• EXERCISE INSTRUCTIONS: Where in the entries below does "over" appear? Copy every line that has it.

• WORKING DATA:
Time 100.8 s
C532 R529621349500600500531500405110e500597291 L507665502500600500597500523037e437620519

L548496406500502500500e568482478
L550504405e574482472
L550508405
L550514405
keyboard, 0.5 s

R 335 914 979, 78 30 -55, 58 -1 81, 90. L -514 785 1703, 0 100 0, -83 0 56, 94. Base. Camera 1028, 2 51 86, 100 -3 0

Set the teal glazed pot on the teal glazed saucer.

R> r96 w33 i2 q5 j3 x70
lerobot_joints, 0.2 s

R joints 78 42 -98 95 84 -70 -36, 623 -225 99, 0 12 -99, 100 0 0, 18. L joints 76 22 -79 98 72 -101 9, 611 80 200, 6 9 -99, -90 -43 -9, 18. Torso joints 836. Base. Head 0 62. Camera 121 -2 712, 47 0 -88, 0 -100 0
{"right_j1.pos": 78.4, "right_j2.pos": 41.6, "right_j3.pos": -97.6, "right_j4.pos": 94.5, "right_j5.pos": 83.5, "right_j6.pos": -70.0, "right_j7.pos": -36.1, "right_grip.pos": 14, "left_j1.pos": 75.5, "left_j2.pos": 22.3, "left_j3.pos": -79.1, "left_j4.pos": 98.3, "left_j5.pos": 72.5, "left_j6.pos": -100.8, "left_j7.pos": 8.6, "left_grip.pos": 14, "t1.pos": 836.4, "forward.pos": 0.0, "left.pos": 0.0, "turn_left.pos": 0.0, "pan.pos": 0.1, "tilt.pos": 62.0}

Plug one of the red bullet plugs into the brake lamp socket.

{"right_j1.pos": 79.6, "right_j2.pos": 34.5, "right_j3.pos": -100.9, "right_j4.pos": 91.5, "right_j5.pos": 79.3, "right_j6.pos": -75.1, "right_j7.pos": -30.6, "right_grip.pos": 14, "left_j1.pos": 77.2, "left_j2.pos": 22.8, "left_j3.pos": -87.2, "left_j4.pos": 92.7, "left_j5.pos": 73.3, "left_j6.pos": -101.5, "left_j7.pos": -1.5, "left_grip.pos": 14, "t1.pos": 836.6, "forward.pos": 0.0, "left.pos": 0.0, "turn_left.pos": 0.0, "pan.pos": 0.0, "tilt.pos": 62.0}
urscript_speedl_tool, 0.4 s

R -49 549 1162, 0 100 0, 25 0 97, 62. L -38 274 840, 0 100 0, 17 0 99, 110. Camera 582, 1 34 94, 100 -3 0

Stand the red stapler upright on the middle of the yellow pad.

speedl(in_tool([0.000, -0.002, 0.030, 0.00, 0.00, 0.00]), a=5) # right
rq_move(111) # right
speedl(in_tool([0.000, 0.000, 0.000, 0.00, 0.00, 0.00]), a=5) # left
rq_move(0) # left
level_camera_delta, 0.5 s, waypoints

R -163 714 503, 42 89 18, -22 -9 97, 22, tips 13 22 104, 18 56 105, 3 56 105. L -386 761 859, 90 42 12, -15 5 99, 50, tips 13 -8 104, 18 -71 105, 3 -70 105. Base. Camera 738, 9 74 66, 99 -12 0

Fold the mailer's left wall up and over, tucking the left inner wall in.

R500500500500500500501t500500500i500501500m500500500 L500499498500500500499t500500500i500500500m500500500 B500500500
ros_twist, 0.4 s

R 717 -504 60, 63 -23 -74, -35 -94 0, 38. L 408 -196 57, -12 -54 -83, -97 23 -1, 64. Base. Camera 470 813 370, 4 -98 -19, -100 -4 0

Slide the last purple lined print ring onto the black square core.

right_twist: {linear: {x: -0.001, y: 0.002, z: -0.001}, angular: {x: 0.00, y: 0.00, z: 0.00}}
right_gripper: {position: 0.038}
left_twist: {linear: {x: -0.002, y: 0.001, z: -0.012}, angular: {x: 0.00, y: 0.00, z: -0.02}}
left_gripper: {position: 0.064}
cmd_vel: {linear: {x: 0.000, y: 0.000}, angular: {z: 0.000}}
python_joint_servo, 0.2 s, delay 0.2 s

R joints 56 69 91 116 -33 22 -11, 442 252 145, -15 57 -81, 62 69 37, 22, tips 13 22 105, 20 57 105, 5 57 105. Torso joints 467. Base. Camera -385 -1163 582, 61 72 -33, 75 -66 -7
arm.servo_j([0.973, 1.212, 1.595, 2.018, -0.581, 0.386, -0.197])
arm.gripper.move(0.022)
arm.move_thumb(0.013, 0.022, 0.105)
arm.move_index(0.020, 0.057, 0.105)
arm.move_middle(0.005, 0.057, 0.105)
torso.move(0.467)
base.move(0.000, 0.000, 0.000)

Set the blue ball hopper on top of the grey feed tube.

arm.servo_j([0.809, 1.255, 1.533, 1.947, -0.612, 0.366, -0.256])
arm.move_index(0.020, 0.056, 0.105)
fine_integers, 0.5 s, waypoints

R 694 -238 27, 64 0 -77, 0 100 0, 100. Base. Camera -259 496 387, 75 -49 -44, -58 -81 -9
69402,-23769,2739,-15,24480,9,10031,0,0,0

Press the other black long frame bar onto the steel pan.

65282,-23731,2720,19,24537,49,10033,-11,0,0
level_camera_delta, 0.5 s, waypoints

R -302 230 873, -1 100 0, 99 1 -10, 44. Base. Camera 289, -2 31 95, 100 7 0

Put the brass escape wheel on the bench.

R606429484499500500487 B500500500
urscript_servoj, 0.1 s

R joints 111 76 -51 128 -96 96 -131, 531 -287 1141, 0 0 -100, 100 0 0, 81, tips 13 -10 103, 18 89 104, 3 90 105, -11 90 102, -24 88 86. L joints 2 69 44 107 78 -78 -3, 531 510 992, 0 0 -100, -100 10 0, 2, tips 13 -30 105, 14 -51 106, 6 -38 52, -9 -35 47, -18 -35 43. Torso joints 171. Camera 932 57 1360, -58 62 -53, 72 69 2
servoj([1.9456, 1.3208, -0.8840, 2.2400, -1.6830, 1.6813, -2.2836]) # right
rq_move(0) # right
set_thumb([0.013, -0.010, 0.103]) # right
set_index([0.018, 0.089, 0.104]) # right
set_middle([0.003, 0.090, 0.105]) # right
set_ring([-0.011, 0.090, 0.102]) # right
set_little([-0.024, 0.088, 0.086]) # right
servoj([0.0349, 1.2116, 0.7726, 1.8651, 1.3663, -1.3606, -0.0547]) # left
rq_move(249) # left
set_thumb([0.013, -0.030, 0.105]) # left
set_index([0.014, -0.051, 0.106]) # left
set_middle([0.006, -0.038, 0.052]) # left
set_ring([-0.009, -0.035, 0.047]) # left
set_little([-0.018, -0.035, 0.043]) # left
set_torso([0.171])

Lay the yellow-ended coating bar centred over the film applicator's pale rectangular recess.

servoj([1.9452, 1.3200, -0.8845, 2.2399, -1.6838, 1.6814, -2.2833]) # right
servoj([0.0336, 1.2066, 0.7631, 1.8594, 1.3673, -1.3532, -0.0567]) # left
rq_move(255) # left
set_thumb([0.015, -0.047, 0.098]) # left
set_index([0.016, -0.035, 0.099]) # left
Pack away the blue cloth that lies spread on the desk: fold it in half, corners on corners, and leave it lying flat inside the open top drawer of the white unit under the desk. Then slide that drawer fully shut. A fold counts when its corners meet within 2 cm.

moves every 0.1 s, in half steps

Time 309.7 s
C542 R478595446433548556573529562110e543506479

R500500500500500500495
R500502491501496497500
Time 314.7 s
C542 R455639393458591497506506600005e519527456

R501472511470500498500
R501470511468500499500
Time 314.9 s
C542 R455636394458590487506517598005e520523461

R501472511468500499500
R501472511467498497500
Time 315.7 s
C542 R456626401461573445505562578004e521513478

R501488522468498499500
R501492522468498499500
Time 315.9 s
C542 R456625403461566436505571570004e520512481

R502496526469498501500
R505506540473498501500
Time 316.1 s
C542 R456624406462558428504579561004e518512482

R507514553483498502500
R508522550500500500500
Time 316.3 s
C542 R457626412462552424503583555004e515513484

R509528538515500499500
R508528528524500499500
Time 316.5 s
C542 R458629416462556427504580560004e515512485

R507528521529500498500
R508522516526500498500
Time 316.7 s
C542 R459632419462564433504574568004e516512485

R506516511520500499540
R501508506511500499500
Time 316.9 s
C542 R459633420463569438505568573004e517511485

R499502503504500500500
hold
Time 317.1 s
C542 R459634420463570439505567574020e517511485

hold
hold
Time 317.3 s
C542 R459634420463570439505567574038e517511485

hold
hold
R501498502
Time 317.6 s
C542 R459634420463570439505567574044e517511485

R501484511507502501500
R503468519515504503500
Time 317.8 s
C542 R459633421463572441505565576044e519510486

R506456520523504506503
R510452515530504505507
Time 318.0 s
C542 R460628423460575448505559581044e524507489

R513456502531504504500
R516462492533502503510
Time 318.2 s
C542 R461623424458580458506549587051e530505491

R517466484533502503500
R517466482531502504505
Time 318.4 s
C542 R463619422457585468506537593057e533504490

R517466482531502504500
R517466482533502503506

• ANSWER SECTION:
Fold the mailer's left wall up and over, tucking the left inner wall in.
Lay the yellow-ended coating bar centred over the film applicator's pale rectangular recess.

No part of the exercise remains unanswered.